June 8, 2010

Blood River, by Tim Butcher


I created this draft on May 31, but never got around to actually writing anything until today.

This book is a true story of a journalist's voyage through the Congo, following the same trail the explorer Stanley took (he of "Dr. Livingstone, I presume" fame.) It's quite a challenge for anyone at all to travel through the Congo, but for a white man to travel overland is quite a feat, and Butcher sounds like he had a completely awful time. It's somewhat amazing he wasn't killed.

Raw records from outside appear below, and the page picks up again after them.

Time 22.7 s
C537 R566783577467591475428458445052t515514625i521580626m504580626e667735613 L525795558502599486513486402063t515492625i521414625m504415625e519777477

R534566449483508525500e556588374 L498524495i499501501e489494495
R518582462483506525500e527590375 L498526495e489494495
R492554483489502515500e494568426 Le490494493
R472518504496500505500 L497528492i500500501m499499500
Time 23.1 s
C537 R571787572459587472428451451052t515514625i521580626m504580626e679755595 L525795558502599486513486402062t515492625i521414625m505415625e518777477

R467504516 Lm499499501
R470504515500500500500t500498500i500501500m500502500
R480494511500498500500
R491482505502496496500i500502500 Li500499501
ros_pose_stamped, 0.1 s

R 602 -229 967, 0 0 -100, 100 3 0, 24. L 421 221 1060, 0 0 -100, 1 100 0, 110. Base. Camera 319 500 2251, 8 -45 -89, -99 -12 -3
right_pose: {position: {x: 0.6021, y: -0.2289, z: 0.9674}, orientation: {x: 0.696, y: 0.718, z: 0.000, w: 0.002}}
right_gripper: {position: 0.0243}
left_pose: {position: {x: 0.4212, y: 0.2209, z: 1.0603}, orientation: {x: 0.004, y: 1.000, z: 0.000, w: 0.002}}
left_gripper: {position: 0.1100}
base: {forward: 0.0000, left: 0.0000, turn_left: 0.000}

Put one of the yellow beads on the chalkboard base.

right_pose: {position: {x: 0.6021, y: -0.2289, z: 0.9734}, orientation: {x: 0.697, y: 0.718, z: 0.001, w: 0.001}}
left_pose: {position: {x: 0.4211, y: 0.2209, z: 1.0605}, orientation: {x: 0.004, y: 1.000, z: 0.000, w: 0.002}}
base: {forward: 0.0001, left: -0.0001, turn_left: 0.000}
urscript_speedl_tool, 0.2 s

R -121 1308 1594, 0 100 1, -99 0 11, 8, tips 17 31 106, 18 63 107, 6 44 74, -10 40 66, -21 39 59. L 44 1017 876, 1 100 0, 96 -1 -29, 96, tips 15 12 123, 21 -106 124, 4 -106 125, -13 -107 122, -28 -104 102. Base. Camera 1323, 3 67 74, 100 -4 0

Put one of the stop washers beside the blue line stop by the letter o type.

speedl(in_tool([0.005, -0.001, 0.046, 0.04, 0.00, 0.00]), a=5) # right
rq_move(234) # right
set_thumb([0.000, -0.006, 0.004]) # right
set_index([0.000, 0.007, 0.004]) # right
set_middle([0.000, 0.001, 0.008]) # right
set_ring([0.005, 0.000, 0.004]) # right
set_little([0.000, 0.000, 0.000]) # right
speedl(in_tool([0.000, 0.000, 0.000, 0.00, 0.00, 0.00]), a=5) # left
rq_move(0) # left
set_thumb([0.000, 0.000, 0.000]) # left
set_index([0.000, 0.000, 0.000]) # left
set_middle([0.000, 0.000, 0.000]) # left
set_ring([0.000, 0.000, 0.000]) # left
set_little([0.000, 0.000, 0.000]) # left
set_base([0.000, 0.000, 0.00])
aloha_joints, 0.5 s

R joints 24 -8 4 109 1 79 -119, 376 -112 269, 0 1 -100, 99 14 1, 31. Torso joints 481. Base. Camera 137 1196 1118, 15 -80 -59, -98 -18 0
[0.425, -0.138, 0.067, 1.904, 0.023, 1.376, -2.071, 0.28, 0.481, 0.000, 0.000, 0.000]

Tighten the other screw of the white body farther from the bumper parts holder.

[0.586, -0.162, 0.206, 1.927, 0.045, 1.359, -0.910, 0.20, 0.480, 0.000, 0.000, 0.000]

I'm really interested in tales of the Congo, fictional and non. (I love The Poisonwood Bible but I guess I didn't blog about it when I reread it not too long ago.) I thought I would like this one, but despite the gripping subject matter of his adventure and the desperate state the country's in, it wasn't a terribly interesting read. It picked up after a bit, but I was never thrilled. In fact, I imagine that the way it drags feels similar to the way time dragged when the author sat in a pirogue on the Congo River for hours and hours in the still heat. It made me long for a far more exciting book I read years ago, which was also of a white man who rode a pirogue in Africa. Now what was that called?

3 comments:

Erin said...

This sounds very familiar to a book I read years ago: Facing the Congo: A Modern-Day Journey into the Heart of Darkness. Is it the one you are trying to remember?

Lydia said...

Yup! Do you still have it?

Erin said...

I don't know. I'll have a look before we come to Vancouver.